Вспоминалась и стайка: череда милых лиц, размытых временем, но прекрасных. «Я сбегаю в библиотеку — сейчас же! За журналами, хотите, сбегаю?» — волновалась одна из них, не в силах выразить свое к нему чувство и все же полно выражая его и дрожью голоса и понятной необязательностью вопроса.
Кумиры как кумиры. Твардовский и Хрущев остались в том времени навсегда. (Он ведь не спорит: пусть они шли своими непростыми путями, пусть на пределе сил сопротивлялись времени, пытаясь срастись с валом наступающих лет, пусть так или не так — он им не судья; но последовавшее прочтение их судеб его мало интересует. Он ценит их — тех.) Да, стойкие образы прошлого. Да, да, он не желает, хотя бы даже отчасти, говорить о них, боясь или даже пугаясь, что тех, кто слишком много поминает сейчас их имена, очень скоро придется тоже в той или иной модификации зачислить в напирающую и практичную нынешнюю толпу. Он их оставил в том времени. Он их любил.
Прошел ровно год, когда Ваня Авилов позвонил и попросил пристроить его, отягченного бедой и гонимого, на работу: он не скрывал, что выпивает. Геннадий Павлович посокрушался, попенял, но ведь беда, и в беде тот самый Ваня Авилов, постаревший, но шумный, яркий, с цыганщиной в лице и в то же время скромный, честный, которому, конечно же, надо помочь.
Помочь не удалось.
Едва Геннадий Павлович ввел его в свой отдел, высокое начальство пресекло оформление на работу, притом что, осердившись, они даже не вызвали, не сочли нужным с Геннадием Павловичем переговорить. (Большой начальственный кабинет обошелся без былых страстей.) Через кого-то — через средненького, неумного чиновника они сверху передали суть: того уволить, а этому выговорить, нет, нет, не приказом, устно.
(Авилова уволили, Голощекову выговор.) Но если ты не можешь помочь человеку, тем более человеку своей юности, что ты можешь? Зачем живешь? Полсотни, данные в долг, погрузка в такси, счастливый взгляд вслед и несколько ночей с ожившими грезами — все стало мелким, лишь подчеркнувшим ничтожность нынешних дней. Геннадий Павлович возвращался домой, и в этот же вечер на улице его в очередной раз сбила машина. Сбила, еще сколько-то протащила по асфальту за прихватившуюся одежду, так что гибель под колесами была вполне возможна. Когда человека потрясают возвратные отголоски молодости, машин на перекрестках становится вдруг много.

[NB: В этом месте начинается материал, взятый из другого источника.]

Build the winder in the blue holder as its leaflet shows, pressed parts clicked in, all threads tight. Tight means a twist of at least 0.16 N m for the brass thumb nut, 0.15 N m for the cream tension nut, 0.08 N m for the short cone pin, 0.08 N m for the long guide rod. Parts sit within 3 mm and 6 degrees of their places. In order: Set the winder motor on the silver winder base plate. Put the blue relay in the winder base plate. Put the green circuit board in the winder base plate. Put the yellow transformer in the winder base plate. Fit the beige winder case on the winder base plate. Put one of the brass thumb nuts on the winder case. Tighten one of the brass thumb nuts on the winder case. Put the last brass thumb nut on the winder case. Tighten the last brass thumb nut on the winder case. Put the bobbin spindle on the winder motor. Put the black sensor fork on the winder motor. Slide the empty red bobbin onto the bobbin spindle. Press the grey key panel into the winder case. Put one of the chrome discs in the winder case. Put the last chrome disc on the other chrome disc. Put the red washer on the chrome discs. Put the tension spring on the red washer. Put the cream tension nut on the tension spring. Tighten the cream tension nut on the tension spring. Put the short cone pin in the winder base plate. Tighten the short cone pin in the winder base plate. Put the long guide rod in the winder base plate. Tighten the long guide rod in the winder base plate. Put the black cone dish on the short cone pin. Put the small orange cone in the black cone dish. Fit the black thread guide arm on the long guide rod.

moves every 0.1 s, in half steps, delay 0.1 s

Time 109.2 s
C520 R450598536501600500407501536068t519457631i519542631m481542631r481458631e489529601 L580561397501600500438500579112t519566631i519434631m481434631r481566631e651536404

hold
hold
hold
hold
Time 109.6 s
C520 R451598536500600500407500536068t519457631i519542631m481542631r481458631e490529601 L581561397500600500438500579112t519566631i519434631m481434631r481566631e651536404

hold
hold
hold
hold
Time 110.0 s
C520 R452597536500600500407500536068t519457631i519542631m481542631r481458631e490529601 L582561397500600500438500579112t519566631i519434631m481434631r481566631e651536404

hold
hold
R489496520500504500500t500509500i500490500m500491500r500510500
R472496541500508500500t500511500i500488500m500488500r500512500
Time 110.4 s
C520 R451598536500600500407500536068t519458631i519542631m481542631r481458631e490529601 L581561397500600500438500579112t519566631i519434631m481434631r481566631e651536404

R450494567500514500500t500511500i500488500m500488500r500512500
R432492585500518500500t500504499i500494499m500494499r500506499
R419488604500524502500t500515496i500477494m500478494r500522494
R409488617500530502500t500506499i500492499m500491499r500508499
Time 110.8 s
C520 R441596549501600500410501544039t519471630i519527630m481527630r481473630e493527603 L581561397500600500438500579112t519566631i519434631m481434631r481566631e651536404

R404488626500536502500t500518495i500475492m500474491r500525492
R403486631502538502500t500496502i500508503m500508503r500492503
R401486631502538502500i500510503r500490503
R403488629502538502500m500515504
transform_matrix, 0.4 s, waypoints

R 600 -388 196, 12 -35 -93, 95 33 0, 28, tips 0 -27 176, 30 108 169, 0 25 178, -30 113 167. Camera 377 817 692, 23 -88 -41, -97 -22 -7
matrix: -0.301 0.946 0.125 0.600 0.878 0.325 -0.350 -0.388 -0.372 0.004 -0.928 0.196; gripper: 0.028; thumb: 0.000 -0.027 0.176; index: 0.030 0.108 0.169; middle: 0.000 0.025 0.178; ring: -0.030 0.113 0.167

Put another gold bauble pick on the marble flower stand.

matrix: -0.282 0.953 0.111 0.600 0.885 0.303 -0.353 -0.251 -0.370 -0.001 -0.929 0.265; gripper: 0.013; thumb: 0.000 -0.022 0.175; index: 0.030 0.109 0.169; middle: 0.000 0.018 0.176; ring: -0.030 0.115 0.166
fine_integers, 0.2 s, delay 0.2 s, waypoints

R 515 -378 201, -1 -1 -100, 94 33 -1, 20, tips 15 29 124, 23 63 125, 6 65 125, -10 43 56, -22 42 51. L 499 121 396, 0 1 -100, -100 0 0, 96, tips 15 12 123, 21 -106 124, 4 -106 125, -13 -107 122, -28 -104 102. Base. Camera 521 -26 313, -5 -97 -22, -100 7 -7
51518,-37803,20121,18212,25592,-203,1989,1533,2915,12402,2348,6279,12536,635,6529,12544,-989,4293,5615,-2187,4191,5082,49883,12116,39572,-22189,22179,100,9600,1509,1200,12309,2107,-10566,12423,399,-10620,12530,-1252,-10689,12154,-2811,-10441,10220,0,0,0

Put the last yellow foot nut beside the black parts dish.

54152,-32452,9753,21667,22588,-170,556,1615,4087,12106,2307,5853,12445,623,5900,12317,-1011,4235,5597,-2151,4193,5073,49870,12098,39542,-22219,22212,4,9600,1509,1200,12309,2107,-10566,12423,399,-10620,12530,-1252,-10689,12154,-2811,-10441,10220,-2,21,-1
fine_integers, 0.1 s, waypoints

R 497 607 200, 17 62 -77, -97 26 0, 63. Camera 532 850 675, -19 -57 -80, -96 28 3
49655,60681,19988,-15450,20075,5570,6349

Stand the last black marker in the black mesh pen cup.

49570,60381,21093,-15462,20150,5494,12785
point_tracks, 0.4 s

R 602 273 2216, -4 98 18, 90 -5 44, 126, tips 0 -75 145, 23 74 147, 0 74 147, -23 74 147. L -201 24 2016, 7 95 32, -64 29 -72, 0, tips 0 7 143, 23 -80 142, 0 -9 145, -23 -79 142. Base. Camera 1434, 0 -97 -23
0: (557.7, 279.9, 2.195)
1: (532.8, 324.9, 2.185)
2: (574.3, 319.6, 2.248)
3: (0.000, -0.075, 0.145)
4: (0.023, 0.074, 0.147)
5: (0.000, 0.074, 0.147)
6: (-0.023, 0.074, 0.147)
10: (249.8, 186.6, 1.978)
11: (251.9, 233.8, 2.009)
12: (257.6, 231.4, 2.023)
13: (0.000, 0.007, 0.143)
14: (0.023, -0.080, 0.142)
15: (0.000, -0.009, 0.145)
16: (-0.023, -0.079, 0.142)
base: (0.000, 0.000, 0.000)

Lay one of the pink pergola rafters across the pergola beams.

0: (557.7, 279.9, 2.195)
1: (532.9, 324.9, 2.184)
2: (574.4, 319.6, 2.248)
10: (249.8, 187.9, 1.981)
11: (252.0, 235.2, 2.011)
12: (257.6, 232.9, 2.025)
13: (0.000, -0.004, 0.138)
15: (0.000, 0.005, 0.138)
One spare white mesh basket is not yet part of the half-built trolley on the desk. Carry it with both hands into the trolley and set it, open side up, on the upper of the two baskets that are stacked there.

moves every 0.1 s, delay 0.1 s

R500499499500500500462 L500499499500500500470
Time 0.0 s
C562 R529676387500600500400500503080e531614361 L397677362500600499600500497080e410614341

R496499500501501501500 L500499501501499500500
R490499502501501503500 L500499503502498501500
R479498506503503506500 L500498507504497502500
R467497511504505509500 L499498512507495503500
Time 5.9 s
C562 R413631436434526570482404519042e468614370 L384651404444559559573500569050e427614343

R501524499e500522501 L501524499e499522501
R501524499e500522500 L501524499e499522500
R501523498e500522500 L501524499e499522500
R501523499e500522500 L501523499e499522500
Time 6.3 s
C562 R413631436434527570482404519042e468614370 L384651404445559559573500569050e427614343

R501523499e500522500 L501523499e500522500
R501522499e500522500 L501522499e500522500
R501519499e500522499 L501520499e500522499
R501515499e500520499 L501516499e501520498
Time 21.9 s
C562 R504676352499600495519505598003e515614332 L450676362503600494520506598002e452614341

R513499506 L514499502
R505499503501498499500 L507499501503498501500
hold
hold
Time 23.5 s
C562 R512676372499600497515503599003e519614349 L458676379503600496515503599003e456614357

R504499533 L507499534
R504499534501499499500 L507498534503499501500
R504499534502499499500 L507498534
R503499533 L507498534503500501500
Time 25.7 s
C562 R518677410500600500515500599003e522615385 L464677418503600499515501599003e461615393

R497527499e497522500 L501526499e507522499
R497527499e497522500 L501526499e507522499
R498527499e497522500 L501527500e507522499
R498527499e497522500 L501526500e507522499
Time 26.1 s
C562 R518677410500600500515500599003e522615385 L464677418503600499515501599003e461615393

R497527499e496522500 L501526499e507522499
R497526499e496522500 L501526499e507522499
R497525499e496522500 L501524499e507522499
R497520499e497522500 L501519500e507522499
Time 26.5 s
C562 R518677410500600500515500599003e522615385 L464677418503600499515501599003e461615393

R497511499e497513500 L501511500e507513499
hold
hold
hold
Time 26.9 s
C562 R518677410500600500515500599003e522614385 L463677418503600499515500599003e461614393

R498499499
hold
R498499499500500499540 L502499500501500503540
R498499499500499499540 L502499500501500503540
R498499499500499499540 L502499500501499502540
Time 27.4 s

Позвонили; через чужих людей званный, я пришел, когда Геннадий Павлович был уже при смерти, он хрипел, вокруг в полумраке предметы означались неясно; реанимационная с отсеками и с невысокими перегородками меж больными походила на последнее общежитие. Меня пустили на минуту, когда он уже не открывал глаз и только цеплялся ногтями, пальцами левой руки за простыню и вдруг рвал белую ткань с судорожной высвобождающейся силой. Он повторял, бормотал какое-то последнее слово, похожее по звукам на видиняет, непонятное ни врачу, ни мне, и, когда врачи спросили, я сказать им ничего не мог: я толковал слово так и этак, но без успеха.
(Так и было бы. С работы бы, конечно, позвонили и спросили: не нужна ли помощь? — и хотя у меня явилось бы немалое искушение взвалить похороны на их трудовые коллективные плечи, однако при мысли, сколько чертыханий вызывал у них Дублон при жизни, я пожалел бы их, пожалел покойника и от помощи отказался.)